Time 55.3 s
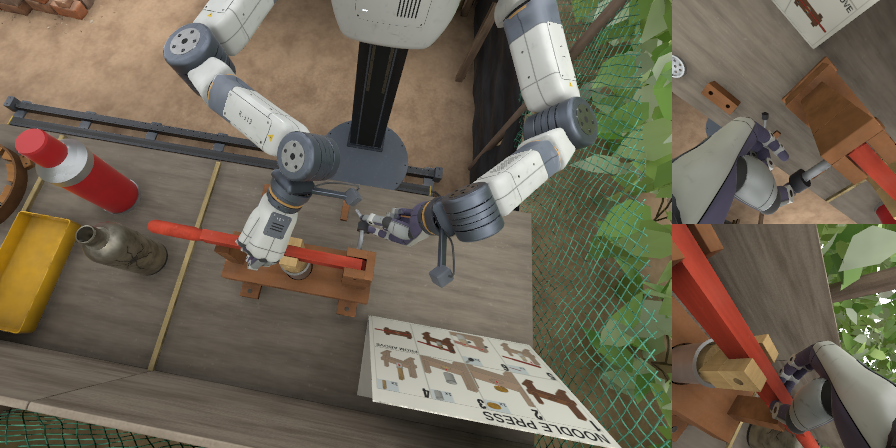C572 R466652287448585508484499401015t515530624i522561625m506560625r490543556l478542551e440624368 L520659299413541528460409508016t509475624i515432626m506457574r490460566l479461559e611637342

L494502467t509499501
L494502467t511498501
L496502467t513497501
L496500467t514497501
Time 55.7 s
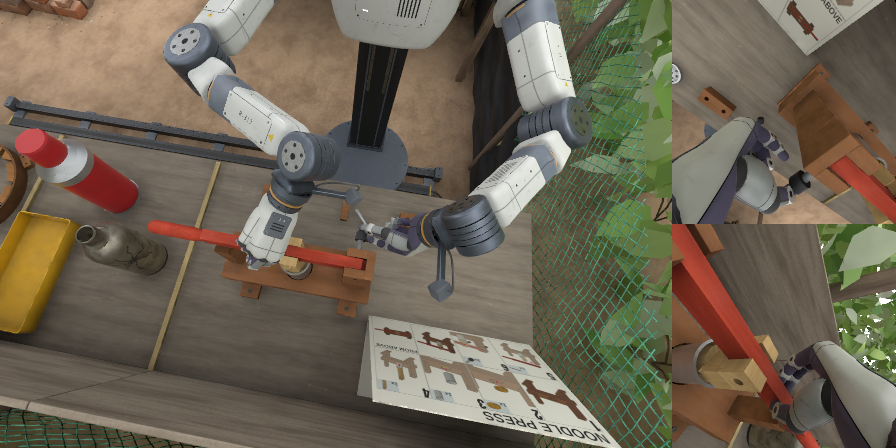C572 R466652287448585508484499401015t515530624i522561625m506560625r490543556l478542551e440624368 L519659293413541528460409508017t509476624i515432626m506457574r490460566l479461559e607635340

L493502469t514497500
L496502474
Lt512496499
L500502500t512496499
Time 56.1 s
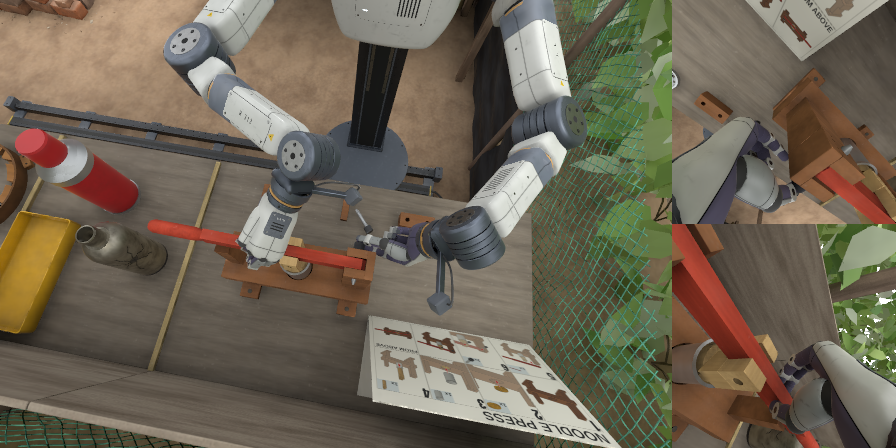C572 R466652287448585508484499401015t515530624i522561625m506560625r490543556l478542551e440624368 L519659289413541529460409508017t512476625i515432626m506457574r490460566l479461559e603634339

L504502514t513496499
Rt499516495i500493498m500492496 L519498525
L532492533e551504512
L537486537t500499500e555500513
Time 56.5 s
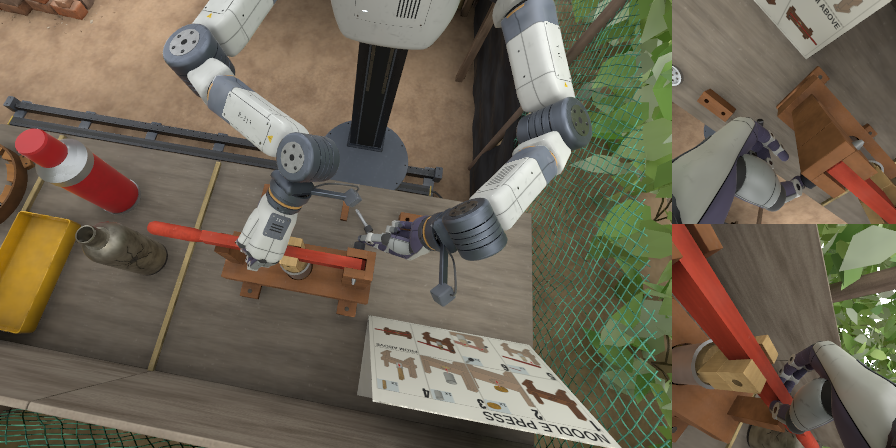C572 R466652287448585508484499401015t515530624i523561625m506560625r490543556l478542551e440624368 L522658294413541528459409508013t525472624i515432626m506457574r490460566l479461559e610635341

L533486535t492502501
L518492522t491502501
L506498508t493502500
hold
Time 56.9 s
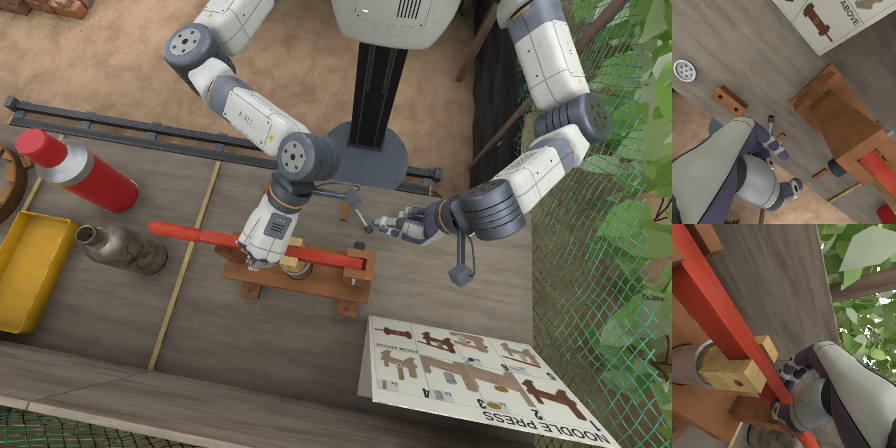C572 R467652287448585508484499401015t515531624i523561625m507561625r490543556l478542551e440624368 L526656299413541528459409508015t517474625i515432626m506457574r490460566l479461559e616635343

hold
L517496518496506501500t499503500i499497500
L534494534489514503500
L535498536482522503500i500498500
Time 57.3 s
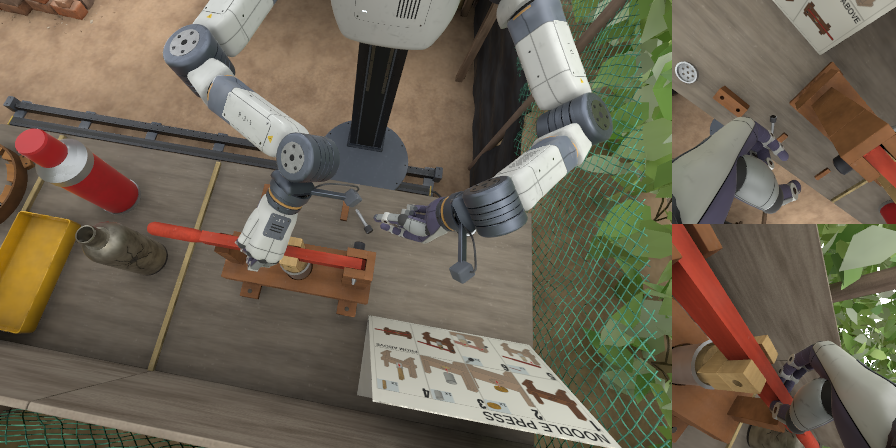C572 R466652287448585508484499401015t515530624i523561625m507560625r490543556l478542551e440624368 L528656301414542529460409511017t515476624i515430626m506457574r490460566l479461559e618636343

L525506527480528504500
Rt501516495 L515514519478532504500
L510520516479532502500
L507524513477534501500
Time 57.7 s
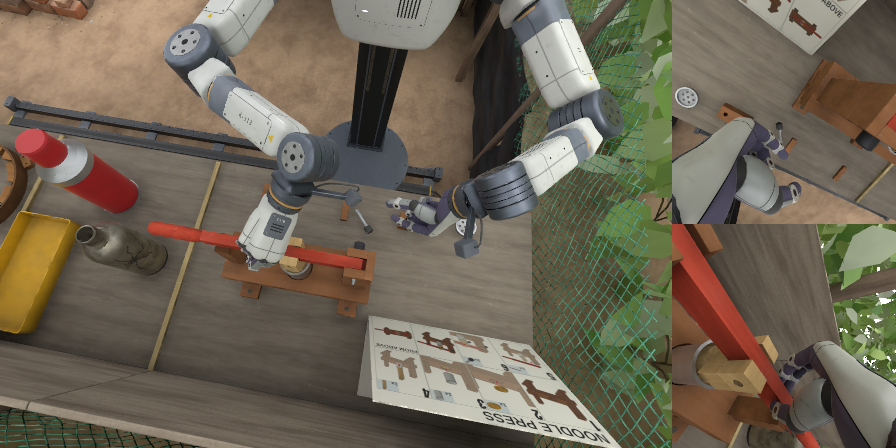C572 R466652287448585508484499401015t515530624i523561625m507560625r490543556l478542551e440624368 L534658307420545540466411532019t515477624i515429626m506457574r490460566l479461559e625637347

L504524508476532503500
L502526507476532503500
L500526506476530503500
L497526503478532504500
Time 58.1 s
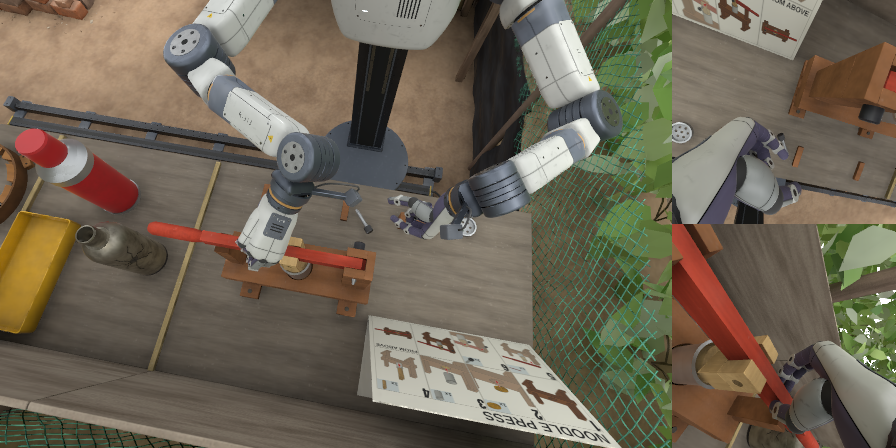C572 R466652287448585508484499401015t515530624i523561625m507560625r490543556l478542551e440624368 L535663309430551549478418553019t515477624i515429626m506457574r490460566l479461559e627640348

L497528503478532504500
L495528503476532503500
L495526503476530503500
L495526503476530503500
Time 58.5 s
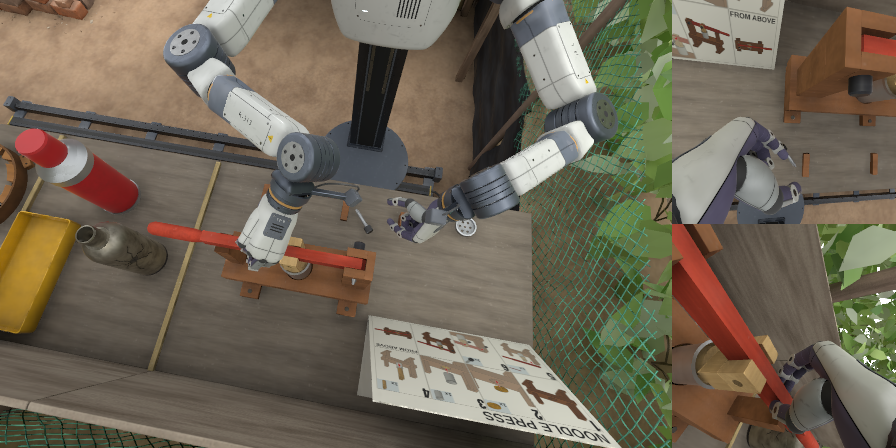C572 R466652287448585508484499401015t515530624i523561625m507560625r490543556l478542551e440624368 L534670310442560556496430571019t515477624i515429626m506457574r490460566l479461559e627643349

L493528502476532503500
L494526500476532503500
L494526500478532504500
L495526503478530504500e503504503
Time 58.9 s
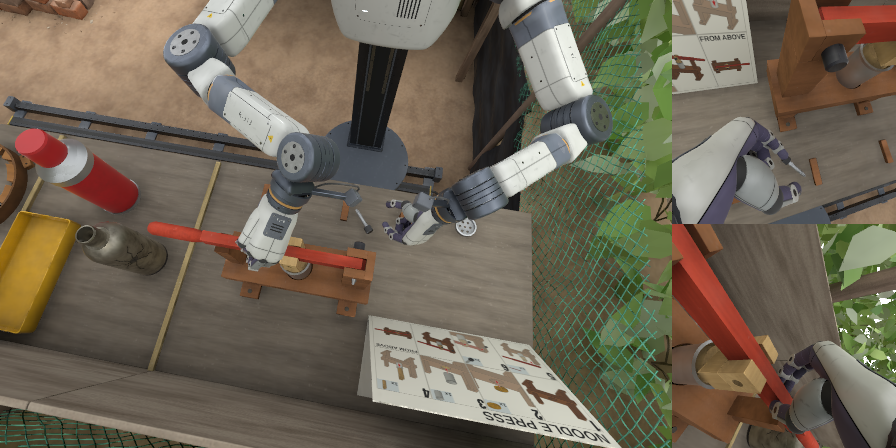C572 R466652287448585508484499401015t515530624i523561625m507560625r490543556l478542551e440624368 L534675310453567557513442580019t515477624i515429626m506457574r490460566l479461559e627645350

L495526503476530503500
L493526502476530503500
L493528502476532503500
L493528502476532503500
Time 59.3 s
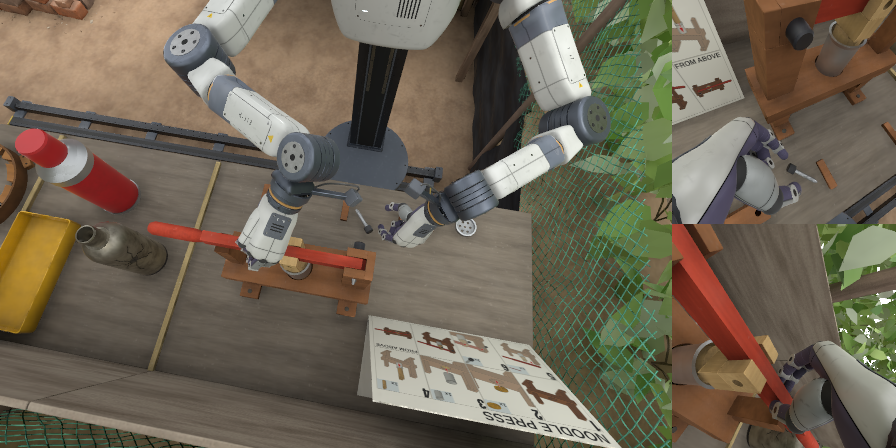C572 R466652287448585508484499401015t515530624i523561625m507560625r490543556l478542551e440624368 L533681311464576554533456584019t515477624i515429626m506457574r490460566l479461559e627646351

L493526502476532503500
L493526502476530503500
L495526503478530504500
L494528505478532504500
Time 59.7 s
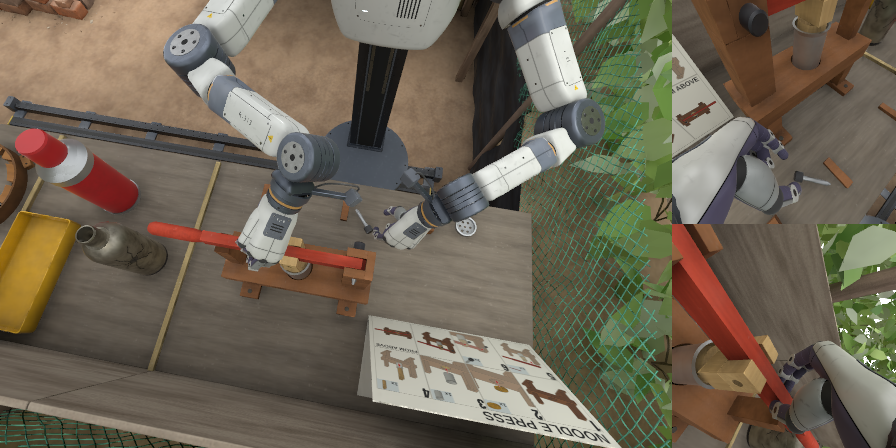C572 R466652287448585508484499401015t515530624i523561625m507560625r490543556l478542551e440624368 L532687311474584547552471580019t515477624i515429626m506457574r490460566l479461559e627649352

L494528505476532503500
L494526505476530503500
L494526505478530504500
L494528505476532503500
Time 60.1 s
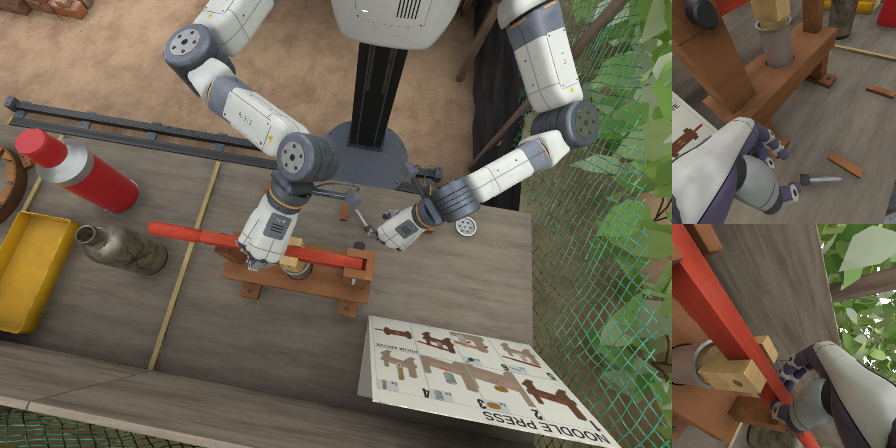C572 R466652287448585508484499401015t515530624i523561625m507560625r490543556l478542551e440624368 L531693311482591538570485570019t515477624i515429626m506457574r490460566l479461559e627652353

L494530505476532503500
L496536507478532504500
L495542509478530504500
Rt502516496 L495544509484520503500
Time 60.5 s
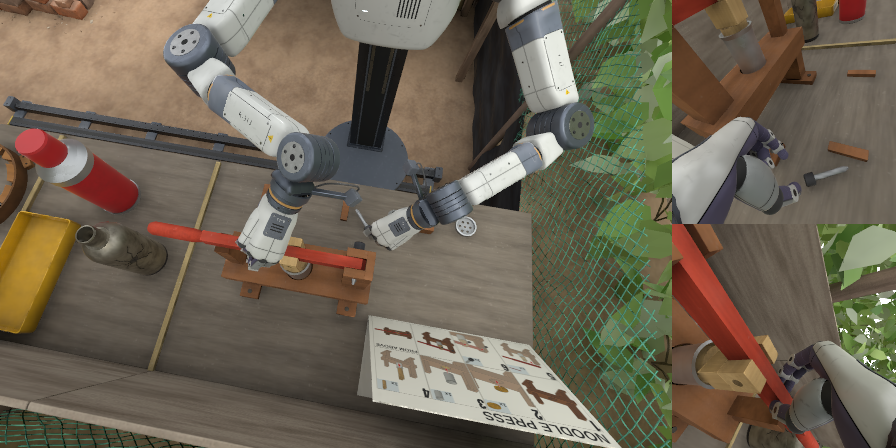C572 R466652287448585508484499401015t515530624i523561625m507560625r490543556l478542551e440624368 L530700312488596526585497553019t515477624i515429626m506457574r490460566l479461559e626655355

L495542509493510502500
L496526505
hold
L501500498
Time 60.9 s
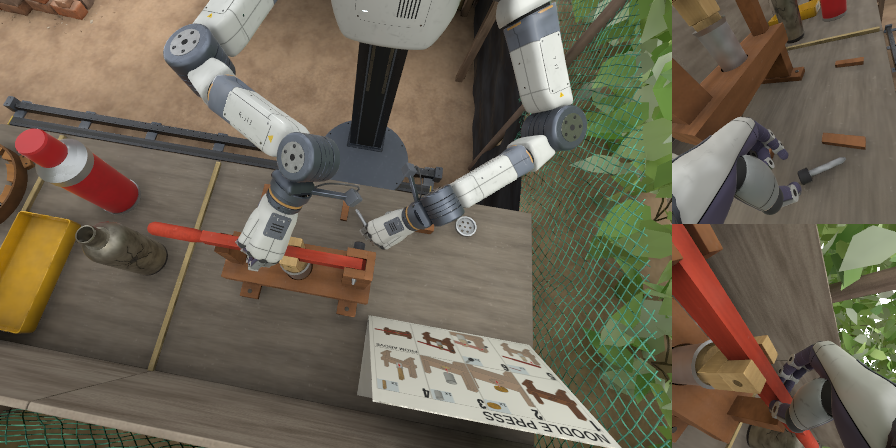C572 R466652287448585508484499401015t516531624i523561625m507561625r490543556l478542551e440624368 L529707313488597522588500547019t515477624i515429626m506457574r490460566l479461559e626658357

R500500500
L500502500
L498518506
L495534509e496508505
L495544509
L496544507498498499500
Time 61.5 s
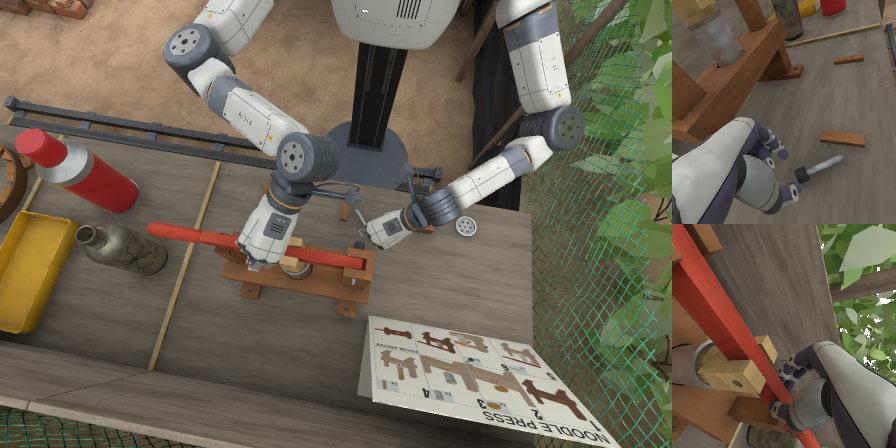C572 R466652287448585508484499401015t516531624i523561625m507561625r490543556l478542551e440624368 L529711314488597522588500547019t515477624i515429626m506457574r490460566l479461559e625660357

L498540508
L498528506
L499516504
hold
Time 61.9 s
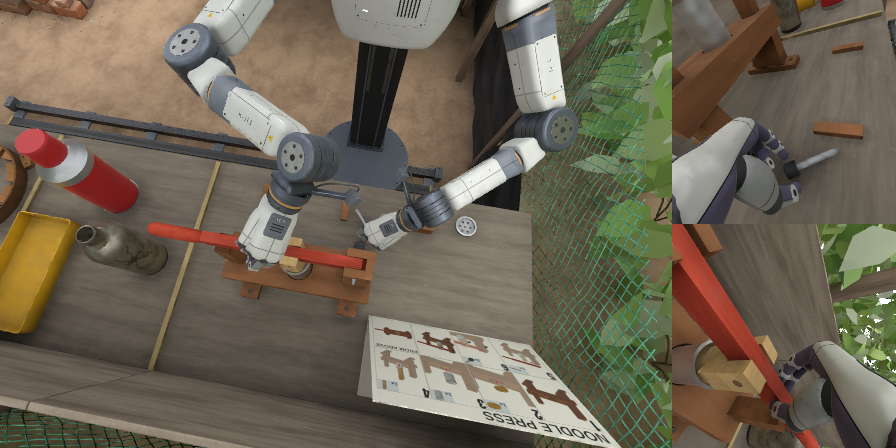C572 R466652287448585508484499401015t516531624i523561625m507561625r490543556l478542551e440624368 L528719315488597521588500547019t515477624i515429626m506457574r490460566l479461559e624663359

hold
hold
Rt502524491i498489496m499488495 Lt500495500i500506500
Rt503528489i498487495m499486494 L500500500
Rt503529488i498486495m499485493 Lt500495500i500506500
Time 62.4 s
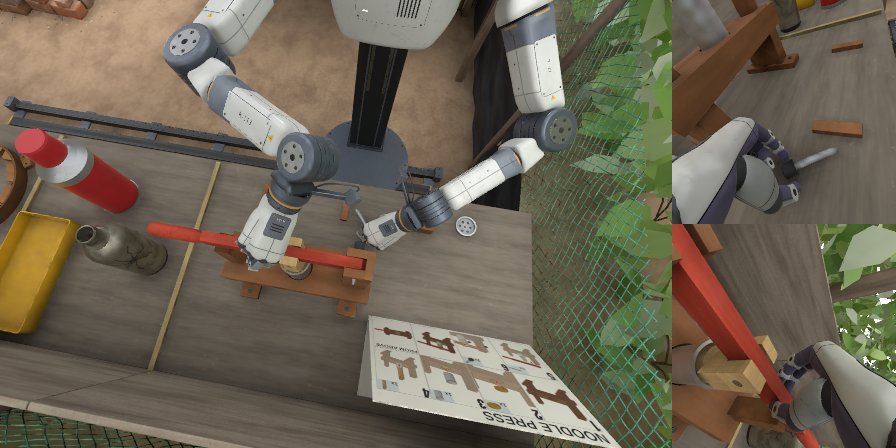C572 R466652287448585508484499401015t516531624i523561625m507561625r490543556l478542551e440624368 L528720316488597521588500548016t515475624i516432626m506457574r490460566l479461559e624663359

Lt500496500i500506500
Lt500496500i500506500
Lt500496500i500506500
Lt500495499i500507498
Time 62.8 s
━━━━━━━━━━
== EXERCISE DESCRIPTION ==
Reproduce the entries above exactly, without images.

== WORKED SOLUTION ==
Time 55.3 s
C572 R466652287448585508484499401015t515530624i522561625m506560625r490543556l478542551e440624368 L520659299413541528460409508016t509475624i515432626m506457574r490460566l479461559e611637342

L494502467t509499501
L494502467t511498501
L496502467t513497501
L496500467t514497501
Time 55.7 s
C572 R466652287448585508484499401015t515530624i522561625m506560625r490543556l478542551e440624368 L519659293413541528460409508017t509476624i515432626m506457574r490460566l479461559e607635340

L493502469t514497500
L496502474
Lt512496499
L500502500t512496499
Time 56.1 s
C572 R466652287448585508484499401015t515530624i522561625m506560625r490543556l478542551e440624368 L519659289413541529460409508017t512476625i515432626m506457574r490460566l479461559e603634339

L504502514t513496499
Rt499516495i500493498m500492496 L519498525
L532492533e551504512
L537486537t500499500e555500513
Time 56.5 s
C572 R466652287448585508484499401015t515530624i523561625m506560625r490543556l478542551e440624368 L522658294413541528459409508013t525472624i515432626m506457574r490460566l479461559e610635341

L533486535t492502501
L518492522t491502501
L506498508t493502500
hold
Time 56.9 s
C572 R467652287448585508484499401015t515531624i523561625m507561625r490543556l478542551e440624368 L526656299413541528459409508015t517474625i515432626m506457574r490460566l479461559e616635343

hold
L517496518496506501500t499503500i499497500
L534494534489514503500
L535498536482522503500i500498500
Time 57.3 s
C572 R466652287448585508484499401015t515530624i523561625m507560625r490543556l478542551e440624368 L528656301414542529460409511017t515476624i515430626m506457574r490460566l479461559e618636343

L525506527480528504500
Rt501516495 L515514519478532504500
L510520516479532502500
L507524513477534501500
Time 57.7 s
C572 R466652287448585508484499401015t515530624i523561625m507560625r490543556l478542551e440624368 L534658307420545540466411532019t515477624i515429626m506457574r490460566l479461559e625637347

L504524508476532503500
L502526507476532503500
L500526506476530503500
L497526503478532504500
Time 58.1 s
C572 R466652287448585508484499401015t515530624i523561625m507560625r490543556l478542551e440624368 L535663309430551549478418553019t515477624i515429626m506457574r490460566l479461559e627640348

L497528503478532504500
L495528503476532503500
L495526503476530503500
L495526503476530503500
Time 58.5 s
C572 R466652287448585508484499401015t515530624i523561625m507560625r490543556l478542551e440624368 L534670310442560556496430571019t515477624i515429626m506457574r490460566l479461559e627643349

L493528502476532503500
L494526500476532503500
L494526500478532504500
L495526503478530504500e503504503
Time 58.9 s
C572 R466652287448585508484499401015t515530624i523561625m507560625r490543556l478542551e440624368 L534675310453567557513442580019t515477624i515429626m506457574r490460566l479461559e627645350

L495526503476530503500
L493526502476530503500
L493528502476532503500
L493528502476532503500
Time 59.3 s
C572 R466652287448585508484499401015t515530624i523561625m507560625r490543556l478542551e440624368 L533681311464576554533456584019t515477624i515429626m506457574r490460566l479461559e627646351

L493526502476532503500
L493526502476530503500
L495526503478530504500
L494528505478532504500
Time 59.7 s
C572 R466652287448585508484499401015t515530624i523561625m507560625r490543556l478542551e440624368 L532687311474584547552471580019t515477624i515429626m506457574r490460566l479461559e627649352

L494528505476532503500
L494526505476530503500
L494526505478530504500
L494528505476532503500
Time 60.1 s
C572 R466652287448585508484499401015t515530624i523561625m507560625r490543556l478542551e440624368 L531693311482591538570485570019t515477624i515429626m506457574r490460566l479461559e627652353

L494530505476532503500
L496536507478532504500
L495542509478530504500
Rt502516496 L495544509484520503500
Time 60.5 s
C572 R466652287448585508484499401015t515530624i523561625m507560625r490543556l478542551e440624368 L530700312488596526585497553019t515477624i515429626m506457574r490460566l479461559e626655355

L495542509493510502500
L496526505
hold
L501500498
Time 60.9 s
C572 R466652287448585508484499401015t516531624i523561625m507561625r490543556l478542551e440624368 L529707313488597522588500547019t515477624i515429626m506457574r490460566l479461559e626658357

R500500500
L500502500
L498518506
L495534509e496508505
L495544509
L496544507498498499500
Time 61.5 s
C572 R466652287448585508484499401015t516531624i523561625m507561625r490543556l478542551e440624368 L529711314488597522588500547019t515477624i515429626m506457574r490460566l479461559e625660357

L498540508
L498528506
L499516504
hold
Time 61.9 s
C572 R466652287448585508484499401015t516531624i523561625m507561625r490543556l478542551e440624368 L528719315488597521588500547019t515477624i515429626m506457574r490460566l479461559e624663359

hold
hold
Rt502524491i498489496m499488495 Lt500495500i500506500
Rt503528489i498487495m499486494 L500500500
Rt503529488i498486495m499485493 Lt500495500i500506500
Time 62.4 s
C572 R466652287448585508484499401015t516531624i523561625m507561625r490543556l478542551e440624368 L528720316488597521588500548016t515475624i516432626m506457574r490460566l479461559e624663359

Lt500496500i500506500
Lt500496500i500506500
Lt500496500i500506500
Lt500495499i500507498
Time 62.8 s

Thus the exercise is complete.